第115章
林庚在复工的那天,搭乘飞机前往张令德的剧组,终于松了对楚松砚的看顾。
也是在这天,楚松砚开着车,前往了乡下。
他终于试着亲自去拨开记忆上的尘灰。
他的过去,唯一值得称得上深刻的,大概就在这儿了。
这几年乡下大面积开发,曾经随处可见的稻草房已经全部拆除,有些同意拆迁政策,搬进了楼房里,有些则仍守着自己的老窝,自掏腰包将房子重建成了二层的小砖房,连饲养牲畜的棚子都再改成了石砖厂房。

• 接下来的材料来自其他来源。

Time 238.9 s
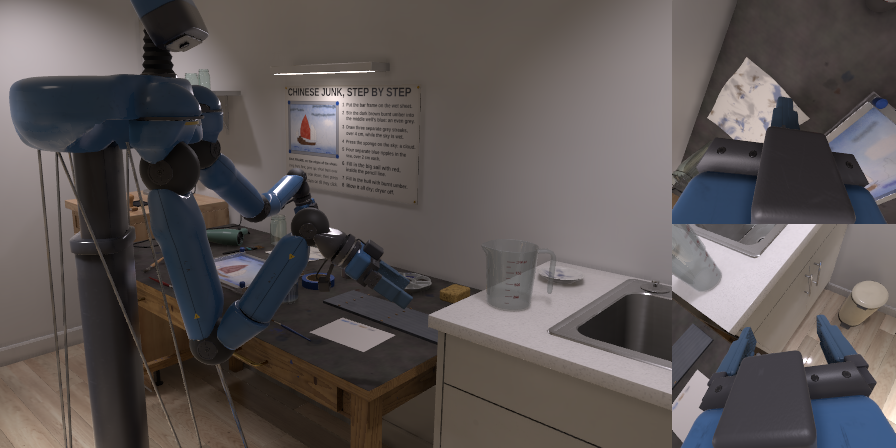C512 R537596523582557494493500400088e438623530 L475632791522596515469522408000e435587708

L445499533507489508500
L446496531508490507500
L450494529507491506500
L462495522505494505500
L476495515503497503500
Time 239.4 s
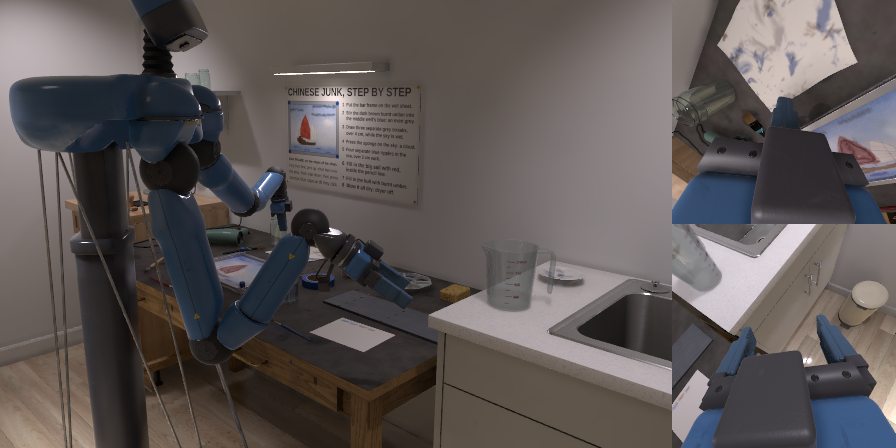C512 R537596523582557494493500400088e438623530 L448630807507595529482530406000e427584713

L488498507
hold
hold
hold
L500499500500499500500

而阿婆家的房子却无人看顾,仍旧维持着原本的破败,房顶上的稻草都被风刮掉了层,看起来就像个遭人嫌的破仓库。
那门上的锁都生了层厚厚的锈,甚至不用楚松砚特意去找锁,他的手刚搭上去,锁头就摇晃着碎裂成了两半,重重地砸到了地上。
记忆中的大门也彻底开启。
楚松砚走进了这个充满尘灰味的老房子。
里面的一切物件都布满了灰,角落处还结了几层可怖的蜘蛛网,隐约还有老鼠逃窜的细碎声。
楚松砚缓慢地往房子深处走。
他也知晓,此行或许不会有任何收获,毕竟当年房子里的大部分东西都早就被他烧毁了,小部分也被顾予岑提前带走,至于带走后的下落,楚松砚猜想,或许顾予岑早就将那些东西都扔了,成了垃圾处理厂里的碎片。
事实也是如此。
楚松砚将房子仔细看了个遍,留下的都是些没必要存在的旧物,随着岁月的腐蚀,也早已看不出原样。

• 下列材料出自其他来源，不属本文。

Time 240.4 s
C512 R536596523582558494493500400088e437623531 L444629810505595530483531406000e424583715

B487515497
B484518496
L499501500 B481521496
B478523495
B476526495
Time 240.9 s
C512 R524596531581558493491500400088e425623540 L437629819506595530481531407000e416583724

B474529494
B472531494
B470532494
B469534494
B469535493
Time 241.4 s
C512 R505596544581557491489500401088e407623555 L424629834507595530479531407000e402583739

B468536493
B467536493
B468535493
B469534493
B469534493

最后,楚松砚走进他原本居住的房间,简单拍掉床上的厚灰,就坐到了床尾处。
他准备抽根烟就走。
大概是被房间里的灰呛得太厉害,他刚抽了一口,就被熏得止不住咳嗽,咳得手接连哆嗦,指间一松,燃着的烟就掉到了地上。
眼看着火星要触碰到垂落在地上的床单,楚松砚忙憋着气,竭力压下那阵咳嗽,蹲下身去捡烟。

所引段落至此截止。